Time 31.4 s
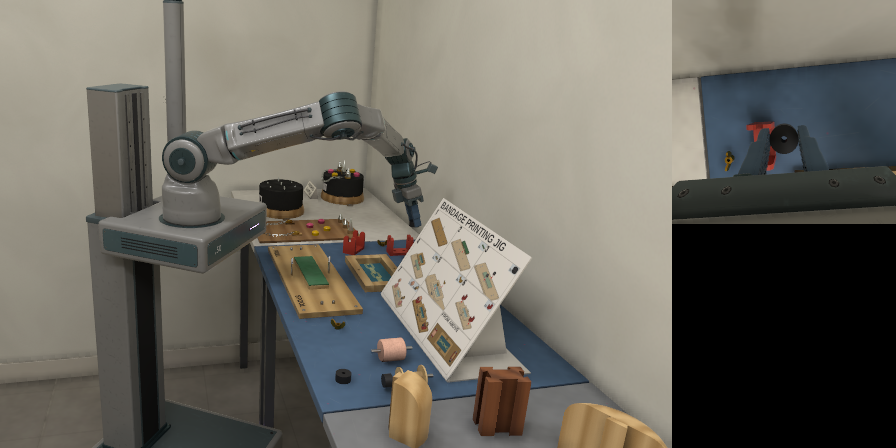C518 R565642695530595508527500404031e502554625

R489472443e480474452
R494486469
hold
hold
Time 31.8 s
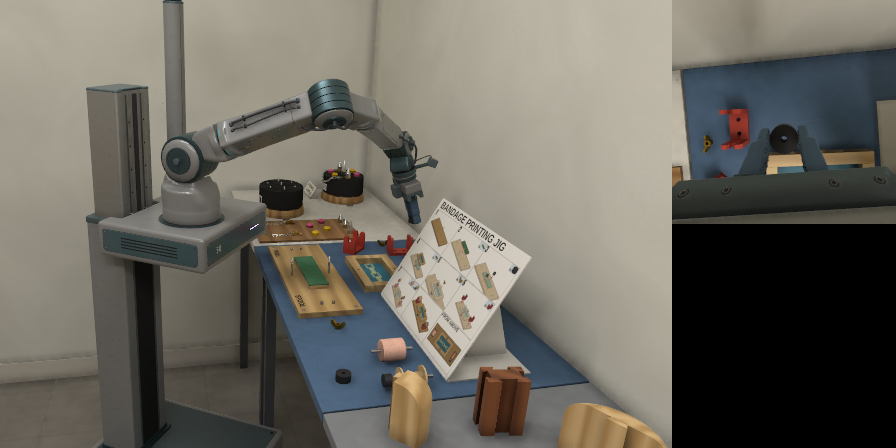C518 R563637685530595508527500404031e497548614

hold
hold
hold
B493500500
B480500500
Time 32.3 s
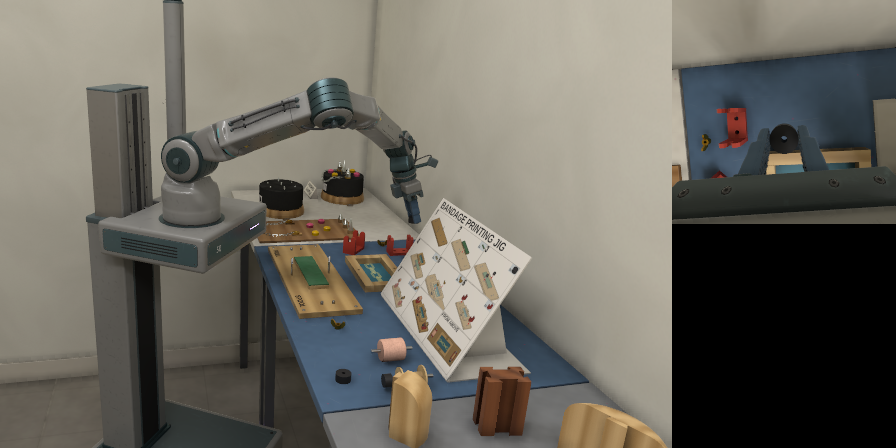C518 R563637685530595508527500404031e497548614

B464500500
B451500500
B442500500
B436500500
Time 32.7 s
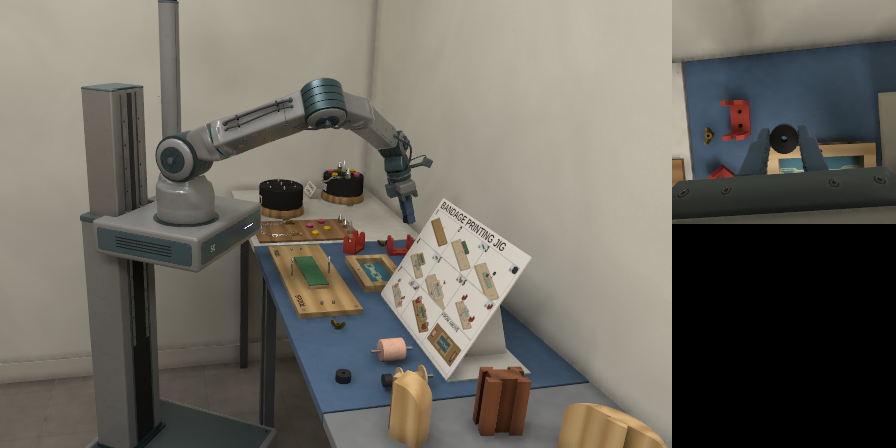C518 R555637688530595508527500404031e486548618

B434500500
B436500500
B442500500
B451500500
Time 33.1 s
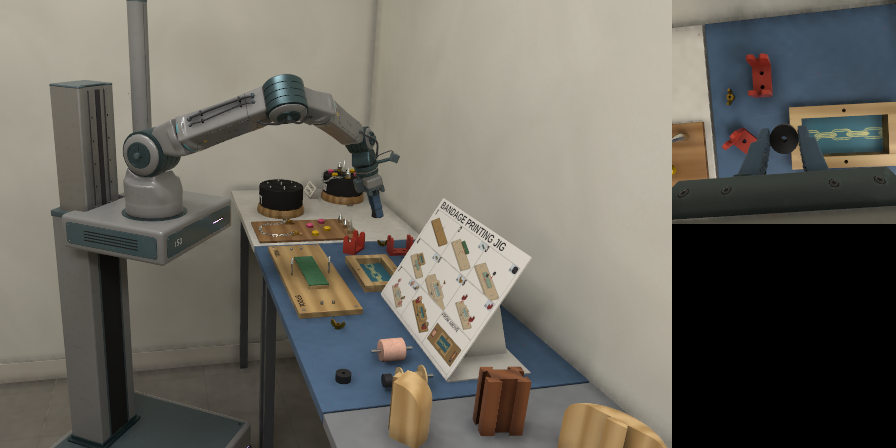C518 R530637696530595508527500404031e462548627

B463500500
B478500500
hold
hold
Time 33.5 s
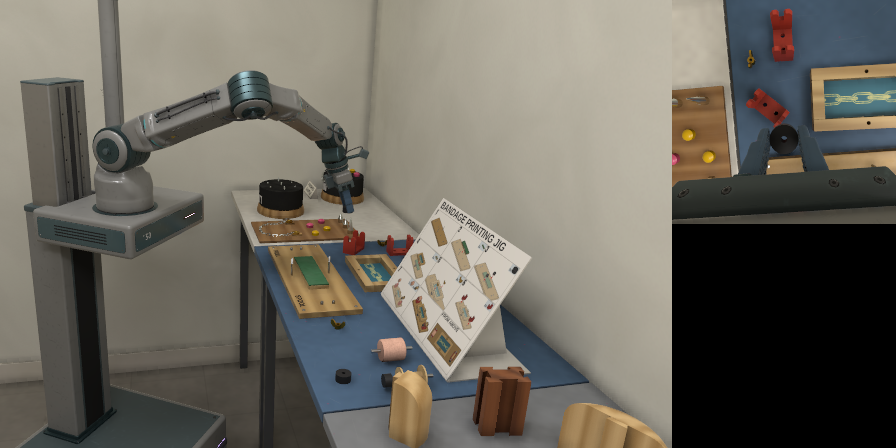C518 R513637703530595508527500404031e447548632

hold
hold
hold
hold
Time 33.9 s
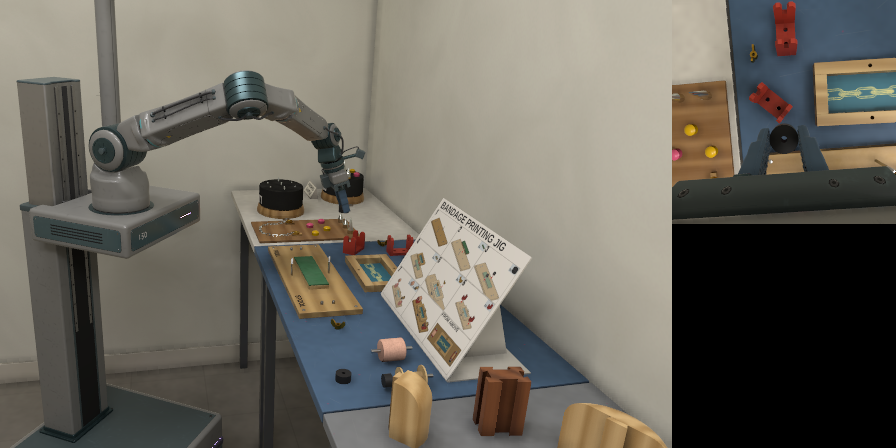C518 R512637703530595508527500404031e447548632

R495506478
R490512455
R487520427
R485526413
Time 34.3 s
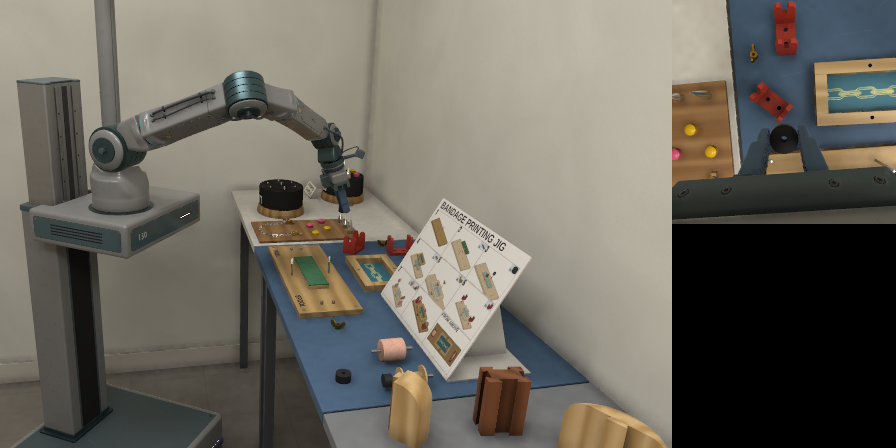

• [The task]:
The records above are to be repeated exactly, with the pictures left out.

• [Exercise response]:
Time 31.4 s
C518 R565642695530595508527500404031e502554625

R489472443e480474452
R494486469
hold
hold
Time 31.8 s
C518 R563637685530595508527500404031e497548614

hold
hold
hold
B493500500
B480500500
Time 32.3 s
C518 R563637685530595508527500404031e497548614

B464500500
B451500500
B442500500
B436500500
Time 32.7 s
C518 R555637688530595508527500404031e486548618

B434500500
B436500500
B442500500
B451500500
Time 33.1 s
C518 R530637696530595508527500404031e462548627

B463500500
B478500500
hold
hold
Time 33.5 s
C518 R513637703530595508527500404031e447548632

hold
hold
hold
hold
Time 33.9 s
C518 R512637703530595508527500404031e447548632

R495506478
R490512455
R487520427
R485526413
Time 34.3 s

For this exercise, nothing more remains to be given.